International Civil Aviation Organization

  • Corporate body
  • 1947-04-04 -

“The consequence of the studies initiated by the US and subsequent consultations between the Major Allies was that the US government extended an invitation to 55 States or authorities to attend, in November 1944, an International Civil Aviation Conference in Chicago. Fifty-four States attended this Conference [at the] end of which a Convention on International Civil Aviation was signed by 52 States. [The Convention] set up the permanent International Civil Aviation Organization (ICAO) as a means to secure international co-operation [for the] highest possible degree of uniformity in regulations and standards, procedures and organization regarding civil aviation matters. At the same time the International Services Transit Agreement and the International Air Transport Agreement were signed" (International Civil Aviation Organization, Foundation webpage).

An Interim Agreement was also signed at the Chicago Conference which established a Provisional International Civil Aviation Organization which existed from August 1945 to April 1947 at which point, with the 26th ratification of a member state, the ICAO formally came into existence (International Civil Aviation Organization, Foundation webpage).

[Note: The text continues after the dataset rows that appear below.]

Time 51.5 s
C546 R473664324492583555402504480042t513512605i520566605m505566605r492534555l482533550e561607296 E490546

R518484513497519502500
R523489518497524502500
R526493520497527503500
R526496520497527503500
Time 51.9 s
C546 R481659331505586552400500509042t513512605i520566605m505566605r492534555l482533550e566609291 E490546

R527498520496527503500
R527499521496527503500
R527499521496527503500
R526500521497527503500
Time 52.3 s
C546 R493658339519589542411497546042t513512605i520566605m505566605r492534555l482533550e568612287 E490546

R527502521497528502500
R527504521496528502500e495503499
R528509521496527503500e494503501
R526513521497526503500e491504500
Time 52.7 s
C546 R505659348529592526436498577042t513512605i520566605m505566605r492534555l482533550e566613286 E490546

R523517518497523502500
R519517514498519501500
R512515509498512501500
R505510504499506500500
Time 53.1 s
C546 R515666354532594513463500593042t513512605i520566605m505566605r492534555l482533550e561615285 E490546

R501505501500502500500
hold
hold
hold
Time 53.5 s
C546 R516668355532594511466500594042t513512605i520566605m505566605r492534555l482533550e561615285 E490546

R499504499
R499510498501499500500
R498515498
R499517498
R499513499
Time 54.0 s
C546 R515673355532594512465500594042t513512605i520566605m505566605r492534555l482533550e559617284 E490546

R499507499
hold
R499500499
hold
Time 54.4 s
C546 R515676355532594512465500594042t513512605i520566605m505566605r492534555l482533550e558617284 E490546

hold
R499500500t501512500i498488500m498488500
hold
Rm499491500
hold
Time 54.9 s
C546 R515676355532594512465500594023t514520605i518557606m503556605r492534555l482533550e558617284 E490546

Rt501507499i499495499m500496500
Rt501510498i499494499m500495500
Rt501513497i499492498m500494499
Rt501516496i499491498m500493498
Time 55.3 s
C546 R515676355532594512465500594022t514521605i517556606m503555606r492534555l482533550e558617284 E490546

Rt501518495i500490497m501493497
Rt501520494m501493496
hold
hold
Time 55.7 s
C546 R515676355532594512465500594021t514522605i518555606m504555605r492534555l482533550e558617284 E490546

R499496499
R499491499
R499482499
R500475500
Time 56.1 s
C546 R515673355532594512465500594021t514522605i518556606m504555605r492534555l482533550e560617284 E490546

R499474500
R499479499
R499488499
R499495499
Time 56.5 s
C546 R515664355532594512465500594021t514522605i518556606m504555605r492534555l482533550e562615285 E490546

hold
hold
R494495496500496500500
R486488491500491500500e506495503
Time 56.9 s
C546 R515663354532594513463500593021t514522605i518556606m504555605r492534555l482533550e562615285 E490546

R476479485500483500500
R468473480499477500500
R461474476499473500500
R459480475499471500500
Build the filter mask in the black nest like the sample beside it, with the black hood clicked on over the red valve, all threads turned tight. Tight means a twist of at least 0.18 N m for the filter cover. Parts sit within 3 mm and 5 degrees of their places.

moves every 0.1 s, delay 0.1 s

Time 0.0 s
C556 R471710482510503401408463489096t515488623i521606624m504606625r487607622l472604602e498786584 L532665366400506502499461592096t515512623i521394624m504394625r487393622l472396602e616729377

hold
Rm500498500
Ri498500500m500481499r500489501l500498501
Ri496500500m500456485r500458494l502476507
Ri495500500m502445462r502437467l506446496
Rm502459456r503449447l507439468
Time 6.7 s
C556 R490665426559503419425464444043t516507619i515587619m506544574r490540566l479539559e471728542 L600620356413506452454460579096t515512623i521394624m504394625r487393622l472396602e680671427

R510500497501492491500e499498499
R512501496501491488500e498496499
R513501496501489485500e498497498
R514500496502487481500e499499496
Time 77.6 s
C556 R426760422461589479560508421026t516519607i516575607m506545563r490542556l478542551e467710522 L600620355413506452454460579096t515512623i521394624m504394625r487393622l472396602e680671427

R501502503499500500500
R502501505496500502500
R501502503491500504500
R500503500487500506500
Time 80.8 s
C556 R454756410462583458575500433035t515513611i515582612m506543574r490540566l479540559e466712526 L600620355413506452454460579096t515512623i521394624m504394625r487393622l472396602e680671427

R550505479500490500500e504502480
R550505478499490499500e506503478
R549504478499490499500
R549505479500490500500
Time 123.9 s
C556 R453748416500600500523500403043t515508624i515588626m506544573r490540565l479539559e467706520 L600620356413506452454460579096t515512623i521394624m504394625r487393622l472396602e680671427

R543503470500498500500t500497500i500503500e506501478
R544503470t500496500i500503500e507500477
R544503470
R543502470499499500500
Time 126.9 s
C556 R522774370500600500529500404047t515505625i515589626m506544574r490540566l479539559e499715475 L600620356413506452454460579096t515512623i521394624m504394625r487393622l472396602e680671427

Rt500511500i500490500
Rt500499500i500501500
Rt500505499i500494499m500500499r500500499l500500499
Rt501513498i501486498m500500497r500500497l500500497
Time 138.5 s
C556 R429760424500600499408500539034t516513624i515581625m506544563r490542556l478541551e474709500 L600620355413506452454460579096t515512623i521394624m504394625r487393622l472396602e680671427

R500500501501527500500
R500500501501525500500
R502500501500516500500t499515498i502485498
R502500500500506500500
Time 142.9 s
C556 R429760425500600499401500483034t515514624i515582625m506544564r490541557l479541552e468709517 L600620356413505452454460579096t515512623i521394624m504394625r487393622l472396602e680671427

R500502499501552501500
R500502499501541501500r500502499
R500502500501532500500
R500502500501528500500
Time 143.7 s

“From the very assumption of activities of PICAO/ICAO, it was realized that the work of the Secretariat, especially in the technical field, would have to cover two major activities:
-those which covered generally applicable rules and regulations concerning training and licensing of aeronautical personnel both in the air and on the ground, communication systems and procedures, rules for the air and air traffic control systems and practices, airworthiness requirements for aircraft engaged in international air navigation as well as their registration and identification, aeronautical meteorology and maps and charts. For obvious reasons, these aspects required uniformity on a world-wide scale if truly international air navigation was to become a possibility. Activities in these fields had therefore to be handled by a central agency, i.e. ICAO headquarters, if local deviations or separate developments were to be avoided;
-those concerning the practical application of air navigation services and facilities by States and their coordinated implementation in specific areas where operating conditions and other relevant parameters were comparable.”
(International Civil Aviation Organization, Foundation webpage).